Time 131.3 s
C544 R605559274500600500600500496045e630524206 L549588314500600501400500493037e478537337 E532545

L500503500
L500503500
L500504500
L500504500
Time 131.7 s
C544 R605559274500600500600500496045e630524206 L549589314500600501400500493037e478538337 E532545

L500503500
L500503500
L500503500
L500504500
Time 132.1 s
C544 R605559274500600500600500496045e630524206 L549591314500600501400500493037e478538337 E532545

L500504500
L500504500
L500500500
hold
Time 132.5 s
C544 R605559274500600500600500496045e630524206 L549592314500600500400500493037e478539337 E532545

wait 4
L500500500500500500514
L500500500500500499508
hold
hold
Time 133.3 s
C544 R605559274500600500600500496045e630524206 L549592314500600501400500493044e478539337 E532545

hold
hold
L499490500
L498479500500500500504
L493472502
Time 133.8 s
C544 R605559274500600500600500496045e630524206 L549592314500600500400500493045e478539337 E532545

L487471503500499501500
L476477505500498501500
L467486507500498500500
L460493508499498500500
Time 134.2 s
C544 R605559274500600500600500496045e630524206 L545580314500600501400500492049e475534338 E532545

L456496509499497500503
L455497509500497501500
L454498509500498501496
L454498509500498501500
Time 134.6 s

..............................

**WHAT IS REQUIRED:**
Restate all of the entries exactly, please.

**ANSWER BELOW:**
Time 131.3 s
C544 R605559274500600500600500496045e630524206 L549588314500600501400500493037e478537337 E532545

L500503500
L500503500
L500504500
L500504500
Time 131.7 s
C544 R605559274500600500600500496045e630524206 L549589314500600501400500493037e478538337 E532545

L500503500
L500503500
L500503500
L500504500
Time 132.1 s
C544 R605559274500600500600500496045e630524206 L549591314500600501400500493037e478538337 E532545

L500504500
L500504500
L500500500
hold
Time 132.5 s
C544 R605559274500600500600500496045e630524206 L549592314500600500400500493037e478539337 E532545

wait 4
L500500500500500500514
L500500500500500499508
hold
hold
Time 133.3 s
C544 R605559274500600500600500496045e630524206 L549592314500600501400500493044e478539337 E532545

hold
hold
L499490500
L498479500500500500504
L493472502
Time 133.8 s
C544 R605559274500600500600500496045e630524206 L549592314500600500400500493045e478539337 E532545

L487471503500499501500
L476477505500498501500
L467486507500498500500
L460493508499498500500
Time 134.2 s
C544 R605559274500600500600500496045e630524206 L545580314500600501400500492049e475534338 E532545

L456496509499497500503
L455497509500497501500
L454498509500498501496
L454498509500498501500
Time 134.6 s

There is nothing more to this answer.